Two months later, Joy Wheeler’s voice still nagged at his thoughts while Lyle read the latest developments on her daughter’s chart. Mrs. Wheeler was not going to take this news well. Not well at all.
“You’re sure about this, Maggie?”
“I was sure about it last month, now it’s a fact,” the nurse stated. “I don’t envy you, Doctor. I wouldn’t want to be the one to tell The Dragon Lady.”
Lyle sighed and gazed down at his silent patient. The worst of her lacerations and bruises had faded leaving lifeless blue-gray eyes imprisoned in a parchment shell of a face. Lyle had cared for many such cases while covering his graveyard shift at the trauma center. This particular little girl seemed to touch his heart. He didn’t feel sad for her . . .
“Okay, Maggie, start Wendy on prenatal supplements intravenously. Has The Dra . . . er Mrs. Wheeler been around to visit lately?”
“Funny you should ask, Doctor. We were just commenting, at the nurse’s station, that Mrs. Wheeler’s visits have become extremely irregular. Why back at the beginning, she was here every day; that voice just about drove us all crazy. Lately, she stops by about every other week . . .” Maggie frowned down at Wendy’s still figure. “Can I talk to you out in the hall, Doctor?”
“I didn’t want to say so in front of the patient,” Maggie began, closing the heavy oak door behind her. “But that woman never talks to the poor little thing when she visits. Just sits and stares. I’ve never seen anything like it. Seems she can’t say enough to us nurses—‘this sheet’s too tight—it’s cold in here’ wouldn’t you think she’d talk to the girl? Maybe I’m out of line but I’ll bet you dollars to donuts, once she finds out about the pregnancy, we’ll never see her again.”
“Maggie, your concern is admirable,” Lyle began, his mind a million miles away.
“This may be one of the reasons why the patient is not responding to treatment. Put a note on her chart for staff to begin talking to the girl. Maybe one of us will reach her.”
Ultimately, Maggie was right about Joy Wheeler. When Lyle caught up with Mrs. Wheeler a few days later with the disturbing news of Wendy’s ill-gotten pregnancy, she turned her small bird-like eyes to his face. Her sharp mouth mutely opened and closed a few times.

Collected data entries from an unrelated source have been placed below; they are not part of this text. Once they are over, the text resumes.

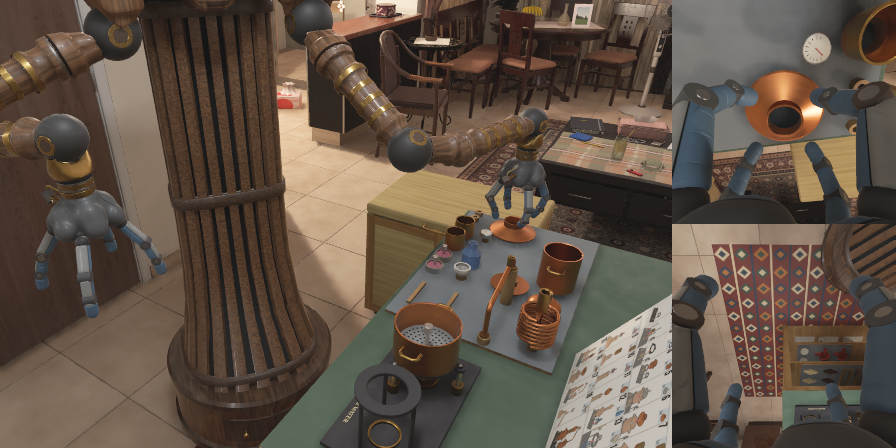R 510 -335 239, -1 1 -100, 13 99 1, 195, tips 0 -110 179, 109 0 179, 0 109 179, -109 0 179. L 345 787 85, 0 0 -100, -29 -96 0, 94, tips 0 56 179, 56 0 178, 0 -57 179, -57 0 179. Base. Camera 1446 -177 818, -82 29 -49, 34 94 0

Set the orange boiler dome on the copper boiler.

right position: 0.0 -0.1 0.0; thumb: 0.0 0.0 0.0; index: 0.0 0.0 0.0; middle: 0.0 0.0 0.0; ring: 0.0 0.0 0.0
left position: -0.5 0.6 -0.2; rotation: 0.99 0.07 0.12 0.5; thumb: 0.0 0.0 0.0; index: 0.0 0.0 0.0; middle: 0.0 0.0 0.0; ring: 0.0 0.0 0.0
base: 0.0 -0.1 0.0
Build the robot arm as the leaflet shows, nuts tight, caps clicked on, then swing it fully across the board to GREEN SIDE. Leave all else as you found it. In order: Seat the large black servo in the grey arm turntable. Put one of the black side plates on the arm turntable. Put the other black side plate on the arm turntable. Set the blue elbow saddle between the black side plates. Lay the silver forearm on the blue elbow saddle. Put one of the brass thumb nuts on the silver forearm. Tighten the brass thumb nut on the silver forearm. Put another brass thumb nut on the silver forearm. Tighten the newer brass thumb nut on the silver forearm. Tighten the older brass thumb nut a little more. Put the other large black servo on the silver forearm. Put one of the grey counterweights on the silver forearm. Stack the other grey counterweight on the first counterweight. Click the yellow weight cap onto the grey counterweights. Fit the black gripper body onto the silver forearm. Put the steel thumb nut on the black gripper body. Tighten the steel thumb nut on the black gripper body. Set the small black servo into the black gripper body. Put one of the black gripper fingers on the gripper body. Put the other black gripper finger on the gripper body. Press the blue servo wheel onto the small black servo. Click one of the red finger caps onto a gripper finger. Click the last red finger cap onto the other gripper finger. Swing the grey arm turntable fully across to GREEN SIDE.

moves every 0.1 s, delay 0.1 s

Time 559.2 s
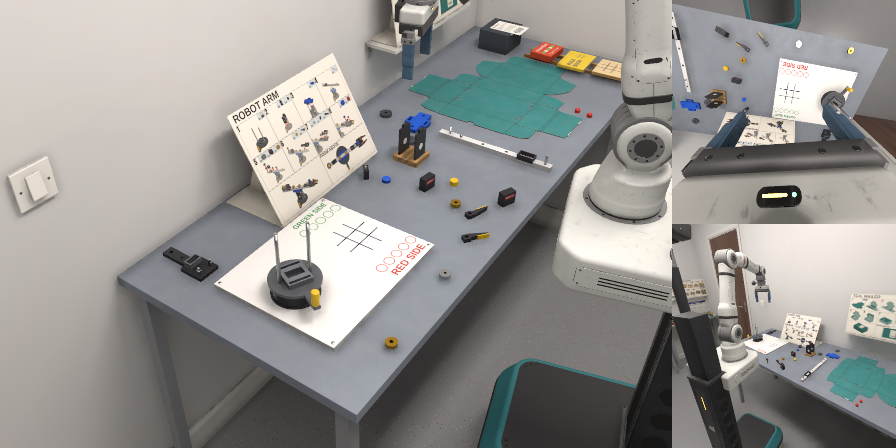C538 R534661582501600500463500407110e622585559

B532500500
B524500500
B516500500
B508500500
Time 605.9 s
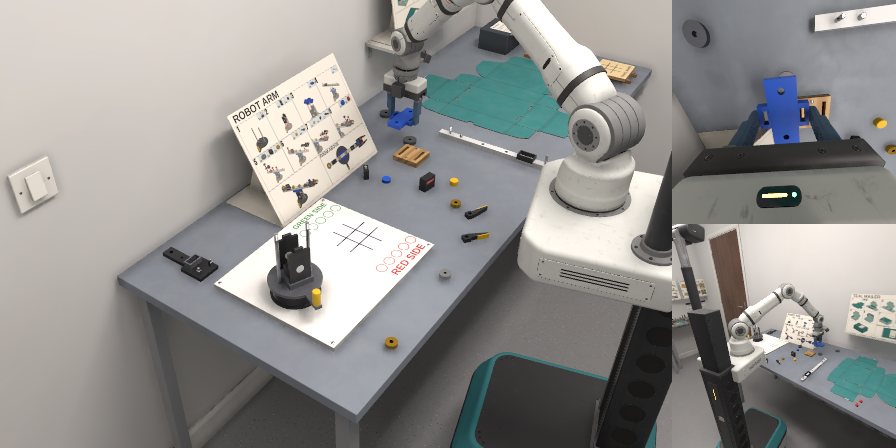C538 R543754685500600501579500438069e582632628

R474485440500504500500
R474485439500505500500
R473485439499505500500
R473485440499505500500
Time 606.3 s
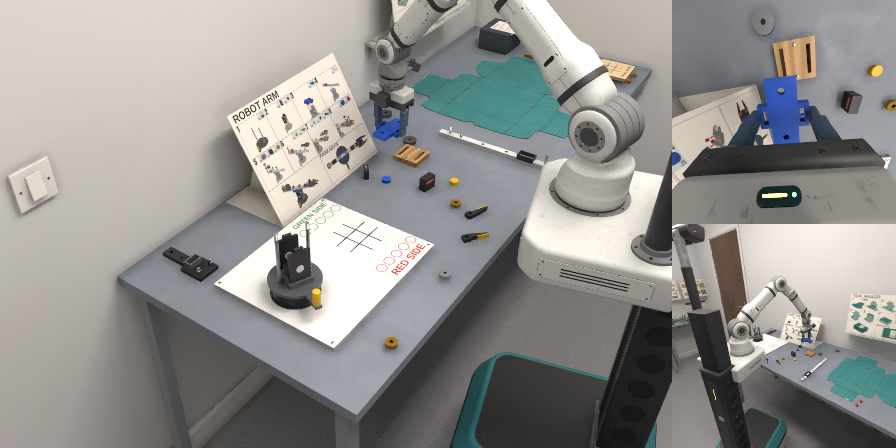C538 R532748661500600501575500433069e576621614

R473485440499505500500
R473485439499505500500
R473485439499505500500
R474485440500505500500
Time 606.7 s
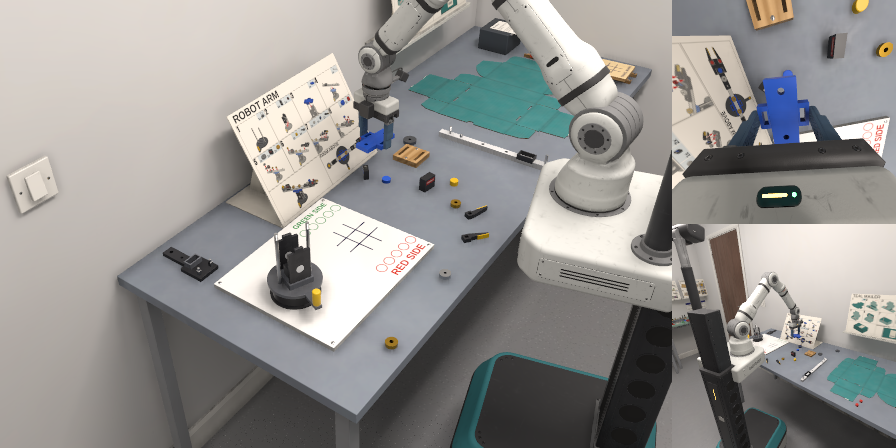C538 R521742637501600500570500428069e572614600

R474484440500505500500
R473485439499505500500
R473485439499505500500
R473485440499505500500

“Get rid of it!” she finally hissed
“Mrs. Wheeler, Wendy simply isn’t strong enough to withstand surgery,” Lyle said, struggling to keep his anger under control.

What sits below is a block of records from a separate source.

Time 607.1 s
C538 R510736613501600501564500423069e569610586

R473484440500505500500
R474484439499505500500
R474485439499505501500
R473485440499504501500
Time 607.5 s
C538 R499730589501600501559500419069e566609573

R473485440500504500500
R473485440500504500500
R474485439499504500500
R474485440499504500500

Lyle was used to dealing with people of all kinds. He failed to understand why this woman was able to push his buttons so easily.
“Just cut that monster out of her, Doctor. She can’t think for herself, right now. This is what she’d want. It’s for her own good”
She looked down at her motionless daughter, gently stroked a pale cheek, and then quickly bustled from the room nearly colliding with a drug cart on her way out.
Lyle wiped a single fat tear from one of Wendy’s stark blue-gray eyes.
“Don’t you worry about a thing, Sweetheart,” he whispered to the fragile invalid. “There isn’t any reason in the world for you not to have a fine healthy baby. No reason at all.”
Discouraged, Lyle picked up the girl’s chart to make a note on the impending abortion. Instead, with steady hands, he merely ordered an increase in vitamin dosage before striding from the room.